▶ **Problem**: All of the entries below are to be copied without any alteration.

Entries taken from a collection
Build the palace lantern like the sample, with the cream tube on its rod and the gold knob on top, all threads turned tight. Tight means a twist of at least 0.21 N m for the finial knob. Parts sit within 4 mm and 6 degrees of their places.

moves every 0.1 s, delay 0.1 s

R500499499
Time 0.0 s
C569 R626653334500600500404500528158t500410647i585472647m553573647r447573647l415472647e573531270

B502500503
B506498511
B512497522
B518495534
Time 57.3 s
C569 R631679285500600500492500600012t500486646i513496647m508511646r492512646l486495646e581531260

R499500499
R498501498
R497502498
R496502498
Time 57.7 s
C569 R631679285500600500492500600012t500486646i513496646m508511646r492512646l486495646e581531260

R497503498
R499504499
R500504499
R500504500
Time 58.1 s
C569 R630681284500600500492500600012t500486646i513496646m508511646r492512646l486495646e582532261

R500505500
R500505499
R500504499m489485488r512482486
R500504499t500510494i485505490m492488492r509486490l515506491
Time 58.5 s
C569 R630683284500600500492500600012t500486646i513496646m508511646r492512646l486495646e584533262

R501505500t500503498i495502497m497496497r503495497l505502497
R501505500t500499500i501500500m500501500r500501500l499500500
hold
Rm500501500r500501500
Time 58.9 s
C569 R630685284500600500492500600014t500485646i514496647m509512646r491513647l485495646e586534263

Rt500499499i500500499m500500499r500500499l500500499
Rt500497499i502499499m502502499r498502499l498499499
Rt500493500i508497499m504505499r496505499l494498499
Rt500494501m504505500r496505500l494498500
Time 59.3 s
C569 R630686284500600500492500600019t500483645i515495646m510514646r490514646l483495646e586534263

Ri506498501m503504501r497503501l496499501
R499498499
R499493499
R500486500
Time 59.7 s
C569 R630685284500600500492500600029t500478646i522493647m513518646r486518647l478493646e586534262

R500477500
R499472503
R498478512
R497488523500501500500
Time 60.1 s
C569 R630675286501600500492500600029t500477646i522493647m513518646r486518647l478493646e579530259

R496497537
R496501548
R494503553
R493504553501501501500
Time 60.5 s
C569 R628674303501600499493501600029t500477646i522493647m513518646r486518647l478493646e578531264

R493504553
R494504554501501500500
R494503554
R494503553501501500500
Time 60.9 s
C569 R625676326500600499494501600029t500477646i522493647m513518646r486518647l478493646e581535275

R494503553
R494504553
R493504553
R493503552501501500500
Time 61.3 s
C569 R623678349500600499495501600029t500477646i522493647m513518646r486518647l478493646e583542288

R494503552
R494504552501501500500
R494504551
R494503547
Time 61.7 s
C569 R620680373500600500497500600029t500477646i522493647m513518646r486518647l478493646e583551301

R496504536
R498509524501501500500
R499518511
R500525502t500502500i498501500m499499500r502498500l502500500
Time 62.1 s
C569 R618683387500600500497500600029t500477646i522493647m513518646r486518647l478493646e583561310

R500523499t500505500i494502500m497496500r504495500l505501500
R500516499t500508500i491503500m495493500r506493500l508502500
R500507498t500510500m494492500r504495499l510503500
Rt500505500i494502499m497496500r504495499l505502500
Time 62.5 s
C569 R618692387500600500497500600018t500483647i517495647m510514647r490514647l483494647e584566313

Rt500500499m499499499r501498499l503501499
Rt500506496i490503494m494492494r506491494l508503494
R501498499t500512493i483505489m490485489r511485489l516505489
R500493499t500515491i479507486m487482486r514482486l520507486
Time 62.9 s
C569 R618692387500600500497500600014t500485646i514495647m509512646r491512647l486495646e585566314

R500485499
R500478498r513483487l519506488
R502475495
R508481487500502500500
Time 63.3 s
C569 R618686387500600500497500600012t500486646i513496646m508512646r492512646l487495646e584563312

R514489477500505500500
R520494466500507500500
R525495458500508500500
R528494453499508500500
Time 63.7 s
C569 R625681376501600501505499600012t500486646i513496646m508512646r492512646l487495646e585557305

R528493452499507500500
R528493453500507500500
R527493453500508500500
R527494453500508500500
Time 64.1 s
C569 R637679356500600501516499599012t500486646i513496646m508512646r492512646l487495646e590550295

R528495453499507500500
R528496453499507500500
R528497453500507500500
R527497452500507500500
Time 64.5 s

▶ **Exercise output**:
Build the palace lantern like the sample, with the cream tube on its rod and the gold knob on top, all threads turned tight. Tight means a twist of at least 0.21 N m for the finial knob. Parts sit within 4 mm and 6 degrees of their places.

moves every 0.1 s, delay 0.1 s

R500499499
Time 0.0 s
C569 R626653334500600500404500528158t500410647i585472647m553573647r447573647l415472647e573531270

B502500503
B506498511
B512497522
B518495534
Time 57.3 s
C569 R631679285500600500492500600012t500486646i513496647m508511646r492512646l486495646e581531260

R499500499
R498501498
R497502498
R496502498
Time 57.7 s
C569 R631679285500600500492500600012t500486646i513496646m508511646r492512646l486495646e581531260

R497503498
R499504499
R500504499
R500504500
Time 58.1 s
C569 R630681284500600500492500600012t500486646i513496646m508511646r492512646l486495646e582532261

R500505500
R500505499
R500504499m489485488r512482486
R500504499t500510494i485505490m492488492r509486490l515506491
Time 58.5 s
C569 R630683284500600500492500600012t500486646i513496646m508511646r492512646l486495646e584533262

R501505500t500503498i495502497m497496497r503495497l505502497
R501505500t500499500i501500500m500501500r500501500l499500500
hold
Rm500501500r500501500
Time 58.9 s
C569 R630685284500600500492500600014t500485646i514496647m509512646r491513647l485495646e586534263

Rt500499499i500500499m500500499r500500499l500500499
Rt500497499i502499499m502502499r498502499l498499499
Rt500493500i508497499m504505499r496505499l494498499
Rt500494501m504505500r496505500l494498500
Time 59.3 s
C569 R630686284500600500492500600019t500483645i515495646m510514646r490514646l483495646e586534263

Ri506498501m503504501r497503501l496499501
R499498499
R499493499
R500486500
Time 59.7 s
C569 R630685284500600500492500600029t500478646i522493647m513518646r486518647l478493646e586534262

R500477500
R499472503
R498478512
R497488523500501500500
Time 60.1 s
C569 R630675286501600500492500600029t500477646i522493647m513518646r486518647l478493646e579530259

R496497537
R496501548
R494503553
R493504553501501501500
Time 60.5 s
C569 R628674303501600499493501600029t500477646i522493647m513518646r486518647l478493646e578531264

R493504553
R494504554501501500500
R494503554
R494503553501501500500
Time 60.9 s
C569 R625676326500600499494501600029t500477646i522493647m513518646r486518647l478493646e581535275

R494503553
R494504553
R493504553
R493503552501501500500
Time 61.3 s
C569 R623678349500600499495501600029t500477646i522493647m513518646r486518647l478493646e583542288

R494503552
R494504552501501500500
R494504551
R494503547
Time 61.7 s
C569 R620680373500600500497500600029t500477646i522493647m513518646r486518647l478493646e583551301

R496504536
R498509524501501500500
R499518511
R500525502t500502500i498501500m499499500r502498500l502500500
Time 62.1 s
C569 R618683387500600500497500600029t500477646i522493647m513518646r486518647l478493646e583561310

R500523499t500505500i494502500m497496500r504495500l505501500
R500516499t500508500i491503500m495493500r506493500l508502500
R500507498t500510500m494492500r504495499l510503500
Rt500505500i494502499m497496500r504495499l505502500
Time 62.5 s
C569 R618692387500600500497500600018t500483647i517495647m510514647r490514647l483494647e584566313

Rt500500499m499499499r501498499l503501499
Rt500506496i490503494m494492494r506491494l508503494
R501498499t500512493i483505489m490485489r511485489l516505489
R500493499t500515491i479507486m487482486r514482486l520507486
Time 62.9 s
C569 R618692387500600500497500600014t500485646i514495647m509512646r491512647l486495646e585566314

R500485499
R500478498r513483487l519506488
R502475495
R508481487500502500500
Time 63.3 s
C569 R618686387500600500497500600012t500486646i513496646m508512646r492512646l487495646e584563312

R514489477500505500500
R520494466500507500500
R525495458500508500500
R528494453499508500500
Time 63.7 s
C569 R625681376501600501505499600012t500486646i513496646m508512646r492512646l487495646e585557305

R528493452499507500500
R528493453500507500500
R527493453500508500500
R527494453500508500500
Time 64.1 s
C569 R637679356500600501516499599012t500486646i513496646m508512646r492512646l487495646e590550295

R528495453499507500500
R528496453499507500500
R528497453500507500500
R527497452500507500500
Time 64.5 s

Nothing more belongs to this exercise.